Dear GTM Strategist!
In my career, I had to learn about some really hard-to-understand technical fields.
Smart grids, traceability with blockchain, dRAGs and RAGs, autonomous driving vehicles, cooling systems for computers, injection molding, pharmaceutical compliance, cloud vs. on-prem system engineering, data interoperability spines, and open information exchange protocols in healthcare, and we just onboarded a new client in the forensic source science space - I think you got the picture.
How did I (Business School Grad, lover of art history and canine sports) manage to grasp the essence of these massively complex fields?
You guessed it, I did whatever it took.
I understood that my ability to do well would be compromised if I “don’t get what the company does”.
I spent hundreds of hours decoding whitepapers, listening to sales calls, attending courses and trainings, conducting lots of research, and, if I was lucky, making friends with a technical person or a product manager who was kind and patient enough to mentor me or at least answer my questions.
Domain knowledge can be challenging to grasp, especially for individuals working in marketing, sales, and growth who lack technical training or prior exposure to the field. However, it is necessary. Domain knowledge is mission-critical to craft effective messaging, copy, sales, and marketing materials.
In my experience, it takes an average marketer 3-6 months to grasp the field they are working in. That is approximately $15-30K investment for a company by still risking that this person will not stay or do well - that is a gamble.
Worse, I have met marketers and sales operators who were working 3-5 years in companies without understanding what the company does or meeting a single client in person, and that scares the s*** out of me.
Do people simply not bother to learn what they are working on, or are we as an organization extremely ineffective in providing them with accessibility, guidance, and motivation to learn?
And then one day, I realized I had become a leader and domain expert in my field.
Everything changed.
Now I was responsible for “empowering my people” to “get it” - to onboard them, answer questions swiftly and firmly. I had to balance the time and resources spent on “training them” and making sure that the work is done well, while doing 100 other things aside.
And just between you and I -
I often daydream about being able to clone myself.
I am slowly growing tired of repeating myself …
70% of questions are “on repeat”.
We go through the same loops, processes, and I have to do it with love, patience, and without the loss of enthusiasm, because that could seriously impact the motivation of my team.
Sure, I prepared docs - no one reads them 😱
Gen Z is not particularly interested in reading 150 slides and 70+ pages of whitepapers - I don’t mind.
At best, they throw them to ChatGPT and ask for a summary.
Wait - I can do that for them, and while I am at it, let’s make sure that the thing does not hallucinate and it gives them what they want - crisp, hands-on answers at midnight :)
In this newsletter, I’ll invite you to consider 4 forms of organizing your knowledge assets for better knowledge transfer in the company, power the processes with agents and ultimately - bring in the agents to do some of the work instead of you.
We’ll try to clone our domain experts 🙂
Step 1: DIY a simple Knowledge Base
Every org that I’ve ever worked with has terabytes of data - presentations, documents, technical specs, videos … The knowledge is there - often even transcribed.
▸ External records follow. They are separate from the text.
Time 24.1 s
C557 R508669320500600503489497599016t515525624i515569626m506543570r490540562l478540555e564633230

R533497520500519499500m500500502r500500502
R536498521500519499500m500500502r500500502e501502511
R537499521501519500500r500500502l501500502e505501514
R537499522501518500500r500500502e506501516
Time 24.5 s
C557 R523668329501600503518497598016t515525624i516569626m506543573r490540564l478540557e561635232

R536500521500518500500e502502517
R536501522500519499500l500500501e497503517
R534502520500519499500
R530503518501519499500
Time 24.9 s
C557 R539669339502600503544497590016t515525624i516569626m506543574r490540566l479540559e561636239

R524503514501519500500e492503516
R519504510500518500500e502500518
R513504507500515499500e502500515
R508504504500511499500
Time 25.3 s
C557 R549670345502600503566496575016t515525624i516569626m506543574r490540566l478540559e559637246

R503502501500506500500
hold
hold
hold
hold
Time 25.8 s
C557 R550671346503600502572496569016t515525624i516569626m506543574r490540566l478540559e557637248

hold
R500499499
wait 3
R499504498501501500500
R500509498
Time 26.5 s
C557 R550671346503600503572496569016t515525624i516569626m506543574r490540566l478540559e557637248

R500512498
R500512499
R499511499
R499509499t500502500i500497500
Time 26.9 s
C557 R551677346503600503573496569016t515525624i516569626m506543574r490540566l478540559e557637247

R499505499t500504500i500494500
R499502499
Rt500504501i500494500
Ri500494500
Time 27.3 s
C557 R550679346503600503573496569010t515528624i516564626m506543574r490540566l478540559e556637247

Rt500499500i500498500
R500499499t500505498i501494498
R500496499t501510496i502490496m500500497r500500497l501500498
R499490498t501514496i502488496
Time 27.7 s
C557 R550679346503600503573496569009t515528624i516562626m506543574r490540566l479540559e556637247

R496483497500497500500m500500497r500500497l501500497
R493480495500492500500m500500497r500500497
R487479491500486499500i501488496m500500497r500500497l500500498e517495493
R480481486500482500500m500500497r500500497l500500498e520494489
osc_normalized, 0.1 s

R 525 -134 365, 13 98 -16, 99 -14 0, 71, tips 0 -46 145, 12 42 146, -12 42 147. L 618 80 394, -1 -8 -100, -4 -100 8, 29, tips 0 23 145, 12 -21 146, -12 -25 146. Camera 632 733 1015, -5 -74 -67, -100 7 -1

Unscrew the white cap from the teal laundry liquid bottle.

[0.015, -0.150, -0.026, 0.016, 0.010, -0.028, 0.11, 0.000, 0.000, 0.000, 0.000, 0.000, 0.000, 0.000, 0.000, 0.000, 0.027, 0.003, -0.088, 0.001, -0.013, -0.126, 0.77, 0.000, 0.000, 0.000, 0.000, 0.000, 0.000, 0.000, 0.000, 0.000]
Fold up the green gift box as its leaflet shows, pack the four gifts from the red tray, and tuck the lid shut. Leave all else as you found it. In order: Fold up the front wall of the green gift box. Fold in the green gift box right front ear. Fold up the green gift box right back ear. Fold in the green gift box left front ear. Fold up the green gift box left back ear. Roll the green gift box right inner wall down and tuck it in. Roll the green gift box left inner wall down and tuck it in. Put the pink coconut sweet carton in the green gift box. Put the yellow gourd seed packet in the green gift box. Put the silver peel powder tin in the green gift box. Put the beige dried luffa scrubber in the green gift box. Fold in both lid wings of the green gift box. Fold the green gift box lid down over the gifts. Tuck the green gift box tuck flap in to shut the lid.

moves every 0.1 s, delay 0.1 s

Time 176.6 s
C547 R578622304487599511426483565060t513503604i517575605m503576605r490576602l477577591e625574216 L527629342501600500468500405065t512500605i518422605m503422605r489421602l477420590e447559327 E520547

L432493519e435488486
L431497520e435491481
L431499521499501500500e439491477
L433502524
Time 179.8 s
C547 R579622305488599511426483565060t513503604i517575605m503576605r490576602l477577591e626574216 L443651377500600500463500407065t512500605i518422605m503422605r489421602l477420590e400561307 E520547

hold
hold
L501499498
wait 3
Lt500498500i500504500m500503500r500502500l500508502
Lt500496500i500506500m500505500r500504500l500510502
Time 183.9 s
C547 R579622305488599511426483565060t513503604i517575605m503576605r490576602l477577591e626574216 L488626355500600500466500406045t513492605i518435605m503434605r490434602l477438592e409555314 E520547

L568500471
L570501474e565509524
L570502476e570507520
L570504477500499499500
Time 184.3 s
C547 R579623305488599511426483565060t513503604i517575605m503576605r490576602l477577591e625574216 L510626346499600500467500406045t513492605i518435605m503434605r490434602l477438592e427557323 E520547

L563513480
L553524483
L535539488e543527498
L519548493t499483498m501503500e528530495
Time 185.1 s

So whenever a client comes and says “we have no idea what to post on LinkedIn” - I am like “send me the transcript of your last call/webinar or just dump me some docs and I’ll send you 10 edited LinkedIn posts in an hour or two.”
The problem is not that “there is no transcript of knowledge” in the organization - the problem is that there is too much of it, that it is not well organized, and that most people have no idea that it exists.
So the first thing you should work on is creating a knowledge base. This is not a “data dump” of all the possibly relevant docs you come across.
Rather, a knowledge base is a centralized repository where an organization’s documents, transcripts, presentations, and other content are stored, structured, and made searchable.
When enhanced with AI tools, the knowledge base transforms from a static archive into a dynamic resource - allowing you to instantly surface relevant information, repurpose assets into new content and formats, and dramatically reduce the time wasted on repetitive knowledge hunting.
One of the first things we do with our clients is create a knowledge base for inbound, so they can start producing content that makes sense in days, not months. This is extremely simple to set up, and you can even do it on the free tier of ChatGPT if you just learn how to utilize Projects effectively.
Another thing you can master quickly is in-depth research. My colleague Kyle Poyar did a wonderful job explaining this on his Substack, so hop over there if you want to research with ChatGPT and Perplexity like a pro.
Also, Kyle and I are doing the 2025 State of GTM Motions survey - please pitch in here if you haven’t yet!
Step 2: Create digital clones of your domain/subject matter experts
We have reached the point of AI-agent development where I can not only “clone myself”, but also other domain matter experts, and serve operators in marketing, product, and support with reliable, swift answers exactly when they need them.
The hidden trap of being the “go-to” person inside a company is that your expertise gets consumed by repetition.
A typical Tuesday looks like this:
Answering the same questions dozens of times a week
Being pulled into every sales call for competitive intel
Rewriting the same explanations in email after email
It feels like supporting the team.
But in reality, it traps some of the most capable people in the company and prevents them from doing strategic, deep work that adds much more value than “answering to the same questions again and again and again”.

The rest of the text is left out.